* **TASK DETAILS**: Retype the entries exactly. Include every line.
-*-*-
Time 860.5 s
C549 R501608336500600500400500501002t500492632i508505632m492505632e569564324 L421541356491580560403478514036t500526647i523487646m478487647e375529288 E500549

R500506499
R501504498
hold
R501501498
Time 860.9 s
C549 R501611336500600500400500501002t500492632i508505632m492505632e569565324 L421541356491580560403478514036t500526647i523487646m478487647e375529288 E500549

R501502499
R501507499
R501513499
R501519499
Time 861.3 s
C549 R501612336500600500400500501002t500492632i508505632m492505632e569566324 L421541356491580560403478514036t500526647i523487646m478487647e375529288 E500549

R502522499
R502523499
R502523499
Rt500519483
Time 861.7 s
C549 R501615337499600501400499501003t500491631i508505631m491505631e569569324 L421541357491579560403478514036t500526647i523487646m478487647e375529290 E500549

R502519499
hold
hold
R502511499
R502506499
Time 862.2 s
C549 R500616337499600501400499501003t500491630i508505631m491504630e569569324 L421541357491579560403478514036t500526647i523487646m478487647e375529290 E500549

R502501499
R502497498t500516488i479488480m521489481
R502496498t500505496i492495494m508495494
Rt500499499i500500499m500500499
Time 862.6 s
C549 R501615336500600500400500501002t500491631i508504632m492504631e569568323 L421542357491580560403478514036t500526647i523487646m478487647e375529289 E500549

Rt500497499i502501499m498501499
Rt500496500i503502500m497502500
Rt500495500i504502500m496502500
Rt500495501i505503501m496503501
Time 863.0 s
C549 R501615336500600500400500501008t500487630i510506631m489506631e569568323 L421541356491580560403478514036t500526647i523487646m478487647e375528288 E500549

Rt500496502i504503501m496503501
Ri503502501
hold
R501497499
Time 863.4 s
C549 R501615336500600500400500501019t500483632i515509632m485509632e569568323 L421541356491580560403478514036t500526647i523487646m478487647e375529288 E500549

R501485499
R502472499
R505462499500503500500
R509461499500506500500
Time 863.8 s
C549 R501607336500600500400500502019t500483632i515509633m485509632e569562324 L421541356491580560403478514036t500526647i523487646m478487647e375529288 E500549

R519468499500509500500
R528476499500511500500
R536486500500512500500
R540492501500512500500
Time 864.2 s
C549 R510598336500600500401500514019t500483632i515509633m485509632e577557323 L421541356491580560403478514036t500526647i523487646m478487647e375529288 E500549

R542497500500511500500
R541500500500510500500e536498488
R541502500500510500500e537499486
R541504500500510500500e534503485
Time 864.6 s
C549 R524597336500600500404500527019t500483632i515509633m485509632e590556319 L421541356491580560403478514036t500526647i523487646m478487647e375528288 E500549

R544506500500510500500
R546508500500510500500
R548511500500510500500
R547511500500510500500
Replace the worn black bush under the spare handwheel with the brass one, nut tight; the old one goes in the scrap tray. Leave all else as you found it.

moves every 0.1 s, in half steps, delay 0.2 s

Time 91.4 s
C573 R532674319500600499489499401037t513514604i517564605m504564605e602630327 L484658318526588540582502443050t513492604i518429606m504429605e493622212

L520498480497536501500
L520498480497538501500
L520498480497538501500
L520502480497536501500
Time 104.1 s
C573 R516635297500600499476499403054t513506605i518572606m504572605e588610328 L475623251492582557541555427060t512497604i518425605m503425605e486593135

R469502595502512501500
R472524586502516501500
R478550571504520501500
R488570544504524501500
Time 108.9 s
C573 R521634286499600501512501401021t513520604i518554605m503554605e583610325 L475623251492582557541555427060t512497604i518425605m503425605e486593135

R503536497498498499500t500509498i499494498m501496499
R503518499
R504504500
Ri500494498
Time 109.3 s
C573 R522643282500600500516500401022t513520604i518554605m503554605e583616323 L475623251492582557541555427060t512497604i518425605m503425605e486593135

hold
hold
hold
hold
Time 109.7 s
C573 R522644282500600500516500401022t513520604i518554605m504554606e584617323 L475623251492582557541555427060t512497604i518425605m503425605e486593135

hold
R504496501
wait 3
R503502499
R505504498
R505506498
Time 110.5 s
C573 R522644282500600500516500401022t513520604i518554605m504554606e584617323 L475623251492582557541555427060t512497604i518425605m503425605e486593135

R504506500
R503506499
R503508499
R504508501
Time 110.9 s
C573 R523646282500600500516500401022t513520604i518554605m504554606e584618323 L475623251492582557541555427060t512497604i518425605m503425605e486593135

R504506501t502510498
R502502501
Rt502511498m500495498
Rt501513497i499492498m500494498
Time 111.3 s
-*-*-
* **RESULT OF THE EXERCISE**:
Time 860.5 s
C549 R501608336500600500400500501002t500492632i508505632m492505632e569564324 L421541356491580560403478514036t500526647i523487646m478487647e375529288 E500549

R500506499
R501504498
hold
R501501498
Time 860.9 s
C549 R501611336500600500400500501002t500492632i508505632m492505632e569565324 L421541356491580560403478514036t500526647i523487646m478487647e375529288 E500549

R501502499
R501507499
R501513499
R501519499
Time 861.3 s
C549 R501612336500600500400500501002t500492632i508505632m492505632e569566324 L421541356491580560403478514036t500526647i523487646m478487647e375529288 E500549

R502522499
R502523499
R502523499
Rt500519483
Time 861.7 s
C549 R501615337499600501400499501003t500491631i508505631m491505631e569569324 L421541357491579560403478514036t500526647i523487646m478487647e375529290 E500549

R502519499
hold
hold
R502511499
R502506499
Time 862.2 s
C549 R500616337499600501400499501003t500491630i508505631m491504630e569569324 L421541357491579560403478514036t500526647i523487646m478487647e375529290 E500549

R502501499
R502497498t500516488i479488480m521489481
R502496498t500505496i492495494m508495494
Rt500499499i500500499m500500499
Time 862.6 s
C549 R501615336500600500400500501002t500491631i508504632m492504631e569568323 L421542357491580560403478514036t500526647i523487646m478487647e375529289 E500549

Rt500497499i502501499m498501499
Rt500496500i503502500m497502500
Rt500495500i504502500m496502500
Rt500495501i505503501m496503501
Time 863.0 s
C549 R501615336500600500400500501008t500487630i510506631m489506631e569568323 L421541356491580560403478514036t500526647i523487646m478487647e375528288 E500549

Rt500496502i504503501m496503501
Ri503502501
hold
R501497499
Time 863.4 s
C549 R501615336500600500400500501019t500483632i515509632m485509632e569568323 L421541356491580560403478514036t500526647i523487646m478487647e375529288 E500549

R501485499
R502472499
R505462499500503500500
R509461499500506500500
Time 863.8 s
C549 R501607336500600500400500502019t500483632i515509633m485509632e569562324 L421541356491580560403478514036t500526647i523487646m478487647e375529288 E500549

R519468499500509500500
R528476499500511500500
R536486500500512500500
R540492501500512500500
Time 864.2 s
C549 R510598336500600500401500514019t500483632i515509633m485509632e577557323 L421541356491580560403478514036t500526647i523487646m478487647e375529288 E500549

R542497500500511500500
R541500500500510500500e536498488
R541502500500510500500e537499486
R541504500500510500500e534503485
Time 864.6 s
C549 R524597336500600500404500527019t500483632i515509633m485509632e590556319 L421541356491580560403478514036t500526647i523487646m478487647e375528288 E500549

R544506500500510500500
R546508500500510500500
R548511500500510500500
R547511500500510500500
Replace the worn black bush under the spare handwheel with the brass one, nut tight; the old one goes in the scrap tray. Leave all else as you found it.

moves every 0.1 s, in half steps, delay 0.2 s

Time 91.4 s
C573 R532674319500600499489499401037t513514604i517564605m504564605e602630327 L484658318526588540582502443050t513492604i518429606m504429605e493622212

L520498480497536501500
L520498480497538501500
L520498480497538501500
L520502480497536501500
Time 104.1 s
C573 R516635297500600499476499403054t513506605i518572606m504572605e588610328 L475623251492582557541555427060t512497604i518425605m503425605e486593135

R469502595502512501500
R472524586502516501500
R478550571504520501500
R488570544504524501500
Time 108.9 s
C573 R521634286499600501512501401021t513520604i518554605m503554605e583610325 L475623251492582557541555427060t512497604i518425605m503425605e486593135

R503536497498498499500t500509498i499494498m501496499
R503518499
R504504500
Ri500494498
Time 109.3 s
C573 R522643282500600500516500401022t513520604i518554605m503554605e583616323 L475623251492582557541555427060t512497604i518425605m503425605e486593135

hold
hold
hold
hold
Time 109.7 s
C573 R522644282500600500516500401022t513520604i518554605m504554606e584617323 L475623251492582557541555427060t512497604i518425605m503425605e486593135

hold
R504496501
wait 3
R503502499
R505504498
R505506498
Time 110.5 s
C573 R522644282500600500516500401022t513520604i518554605m504554606e584617323 L475623251492582557541555427060t512497604i518425605m503425605e486593135

R504506500
R503506499
R503508499
R504508501
Time 110.9 s
C573 R523646282500600500516500401022t513520604i518554605m504554606e584618323 L475623251492582557541555427060t512497604i518425605m503425605e486593135

R504506501t502510498
R502502501
Rt502511498m500495498
Rt501513497i499492498m500494498
Time 111.3 s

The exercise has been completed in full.